There was the smell of fresh food. On the ground there was a warm heap of something. I had put it into my mouth before I realised it was shit.
I heard Andrew’s laughter outside. I heard him knocking on the side of the enclosure, saying there was a letter for me waiting at home. The evening lottery had selected my number for reproduction. We could try and conceive now if I still wanted a baby. My mother walked towards me holding a lit taper. Both her breasts were missing and there were pegs along the mastectomy scars, holding the incisions closed. It was not the woman in the photographs I had been given when I was five years old, but the woman who had put her fingers in my mouth, testing to see how long I could withstand this place. She reached between my legs and brought out the decayed dog I’d seen in my father’s garden. I held it in my arms and it felt like a piece of wet leather.
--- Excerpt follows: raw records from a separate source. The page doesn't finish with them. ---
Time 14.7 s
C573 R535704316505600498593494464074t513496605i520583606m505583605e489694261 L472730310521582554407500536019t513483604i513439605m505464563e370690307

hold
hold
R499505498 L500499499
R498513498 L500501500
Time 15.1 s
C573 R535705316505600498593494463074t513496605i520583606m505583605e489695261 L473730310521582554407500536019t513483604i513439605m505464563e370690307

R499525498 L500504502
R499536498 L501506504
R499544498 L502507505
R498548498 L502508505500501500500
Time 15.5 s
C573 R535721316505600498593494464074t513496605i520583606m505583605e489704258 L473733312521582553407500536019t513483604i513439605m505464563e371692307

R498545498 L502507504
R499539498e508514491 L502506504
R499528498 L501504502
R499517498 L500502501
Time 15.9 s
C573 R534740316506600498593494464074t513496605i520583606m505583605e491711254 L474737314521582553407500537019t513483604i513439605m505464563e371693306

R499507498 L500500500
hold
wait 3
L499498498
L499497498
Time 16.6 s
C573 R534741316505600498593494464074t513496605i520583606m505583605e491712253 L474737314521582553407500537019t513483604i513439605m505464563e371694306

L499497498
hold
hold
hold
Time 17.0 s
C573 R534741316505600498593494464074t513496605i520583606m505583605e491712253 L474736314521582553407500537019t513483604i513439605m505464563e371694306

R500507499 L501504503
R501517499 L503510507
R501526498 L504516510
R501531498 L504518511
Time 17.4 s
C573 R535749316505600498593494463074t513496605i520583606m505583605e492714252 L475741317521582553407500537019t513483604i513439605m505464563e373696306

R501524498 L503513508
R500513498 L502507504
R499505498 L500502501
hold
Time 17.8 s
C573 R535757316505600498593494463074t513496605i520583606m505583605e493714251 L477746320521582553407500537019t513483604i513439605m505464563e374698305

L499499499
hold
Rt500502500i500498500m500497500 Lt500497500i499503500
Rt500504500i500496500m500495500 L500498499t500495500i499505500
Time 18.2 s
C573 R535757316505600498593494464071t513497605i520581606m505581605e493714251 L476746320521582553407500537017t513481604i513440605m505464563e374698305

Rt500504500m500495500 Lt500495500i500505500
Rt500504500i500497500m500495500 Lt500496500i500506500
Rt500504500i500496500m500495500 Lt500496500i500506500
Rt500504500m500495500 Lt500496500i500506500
In the end I knew that if they left me much longer, I would not survive all the deaths of myself that it was possible for me to create.
FILE THREE: COMPLETE RECOVERY
She woke me by putting a hand on my forehead. I was lying on my back, finally able to unhook my joints and extend my body. The first sensation was feeling unfastened, so slack and comfortable that I could almost not come round, and if the hand had not stayed where it was, exerting gentle pressure, I would have drawn the soft layers of unconsciousness over myself again and fallen away. But she did not want that. She spoke a word and then a number and I reached towards them, half recognising them, but they slipped away.
I did not know how I had kicked away the iron walls and freed up enough space to straighten my legs and uncurl my back. My thoughts were slow to arrive and difficult to arrange. If the door of the dog box was open I could escape. If the pen was like a puzzle, somehow I had decoded it, made one sprung move, one solving turn, and the sides of the cage had released. I could sleep. The stool was gone and I was lying in the dirt. And yet it was smooth and there was the fragrance of soap.